The question immediately arose: Are fields physically real or are they merely mathematical devices for determining the force? If the physical reality of fields is established, there is no need f or action at a distance. The answer to the question depends on what is meant by physical reality.
In his Materialism and Empirio-Criticism (1908), Lenin began his discussion of matter as a philosophical category by considering the dialectical connection between what he regarded as the two most fundamental categories of philosophy: matter and consciousness (see Matter). Among the criteria of materiality that he suggested are existence independent of, but appropriable by, our consciousness, ability to affect the senses (directly or indirectly), and existence in space and time. If objects meet these criteria, they are material objects. Fields giving rise to physical forces satisfy these criteria of materiality and are therefore physically real. A physical field that exerts a force on a physical body (in the Newtonian sense) is acting directly on the body and not acting at a distance.
Forces and Interactions
The term interaction is more general than that of force. Among the possible consequences of an interaction are not only a change in the state of motion, the immediate cause of which is a force, but also a wide range of qualitative changes in the state, such as vaporization, radioactive decay, and chemical changes. When interactions involve individual atoms or subatomic particles, the representation of the motion of a physical object in classical mechanics (macrophysics) as a sequence of precisely defined positions ceases to be generally adequate (see Physics). This inadequacy also applies to the representation of the spatially extended bodies themselves. The physics of the microworld (microphysics) does, however, borrow many concepts from macrophysics, and objects of the microworld (microobjects) are represented alternatively as particles, waves, and fields. Similarly, the macroscopic concept of force as the cause of a change in motion is carried over into the microworld.

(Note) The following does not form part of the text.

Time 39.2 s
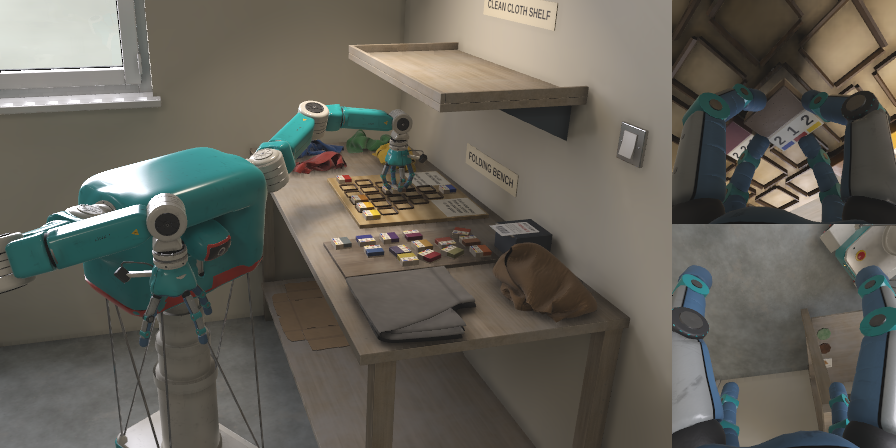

In the macroworld, the sources of forces are the gravitational and electromagnetic interactions. In the microworld, however, two additional forces or interactions are known at the present time, the hadronic (or strong) interaction and the weak interaction. The hadronic and weak interactions, take n together with the gravitational and electromagnetic interactions, are responsible for the existence of the smallest objects known, e.g., baryons, leptons, bosons, photons, mesons, quarks.
In the microworld, the absence of sharp boundaries that are used to characterize, say, a macroscopic solid spherical body affects the relationship between the concept of field and the physical body on which it exerts a force. The radius of the proton, for example, does not define a spherical surface marking a sharp boundary separating the “substance” of the proton from the space outside it, but rather a distance characterizing the spatial region in which the short-range hadronic interactions become significant. In this meaning of radius, the proton itself is a relatively (spatially) concentrated field rather than a physical body composed of some underlying substance with a sharp boundary. The change in motion, say, in a collision between two protons can then be viewed as the product of an interaction between fields. The concept of forces arising out of interactions between fields is not, however, limited to microphysics. In fact, Faraday’s original representation of fields by lines of force and Maxwell’s subsequent mathematical analysis of them involved the existence of stresses and tensions within the fields.